Trickle down

An economic theory propounded by W.W.Rostow. It is that economic development of a modern type in a poor country benefits first the rich and later the poor by an automatic process. If it worked it would be because the expanding modern economy required more workers who would gain by belonging to the monetary economy.

The theory is attractive to those who believe governors don't need to take decisions because "the system" will take them. (The cynic wonders if not very intelligent politicians like the idea that they don't need to think.)

In practice it doesn't seem to be true. Brazil is the classic example of a country where both rich and poor co-exist without the poor's condition improving, perhaps because the rich refuse to pay taxes or resist the setting of taxes which would provide social services for the poor - that is, lack the solidarity of feeling they belong in the same community. But the poor of the United States and other "developed" countries may show the same failure of trickle down economics.

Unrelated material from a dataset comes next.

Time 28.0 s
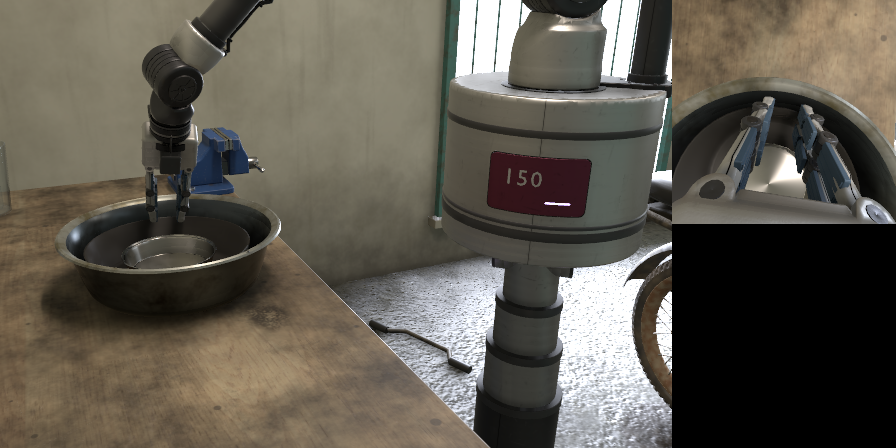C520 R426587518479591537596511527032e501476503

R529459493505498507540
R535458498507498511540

That is, it appears to be possible to maintain a modern economy and a traditional economy in the same country while remaining in more or less separate compartments. The Soviet Union might be another example. In South Africa the two were separated by law. In most former colonial countries there are small groups of people living at a similar level to the richer persons in the west; and a mass of people living on a very small cash income. Study of micro-economic conditions would probably show why trickle down fails to occur. One reason may simply be that modern technological economies employ few unskilled workers.

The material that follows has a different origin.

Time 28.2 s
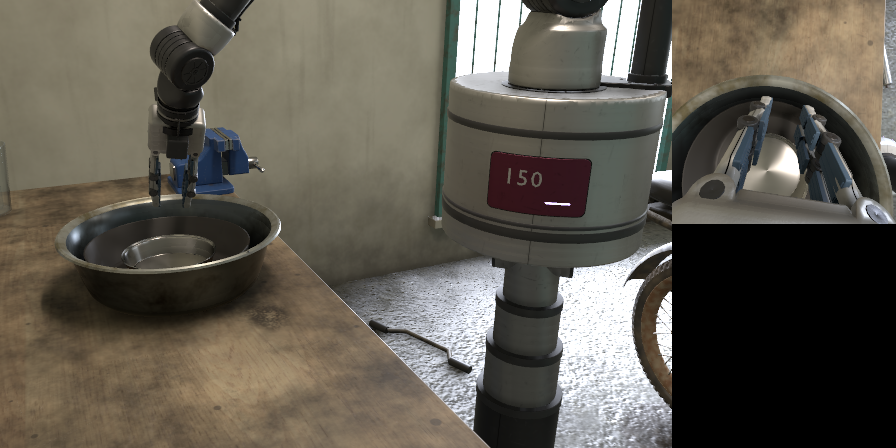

Another is that poor countries fail to bargain a good price for their assets. In Sierra Leone foreign companies have negotiated contracts which allow them to export raw materials while paying little to the government. The terms of world debts also prevent trickle down as in reality the poorer countries are paying in interest payments more than they receive in aid. Is the idea of Trickle Down anything other than an excuse for the rich to do nothing?

In world terms wealth does not equalize from the developed to undeveloped, presumably because of the tariffs and other trade restrictions which prevent the developing countries from exporting manufactures to the developed areas. Would a genuinely free market achieve this? It might, but we shall probably never find out as voters in the richer countries press for tariff barriers to be maintained against the low wage economies (notwithstanding the WTO agreement which may benefit multinational companies based in the richer countries).

This is related to the problem of Economic Imbalance.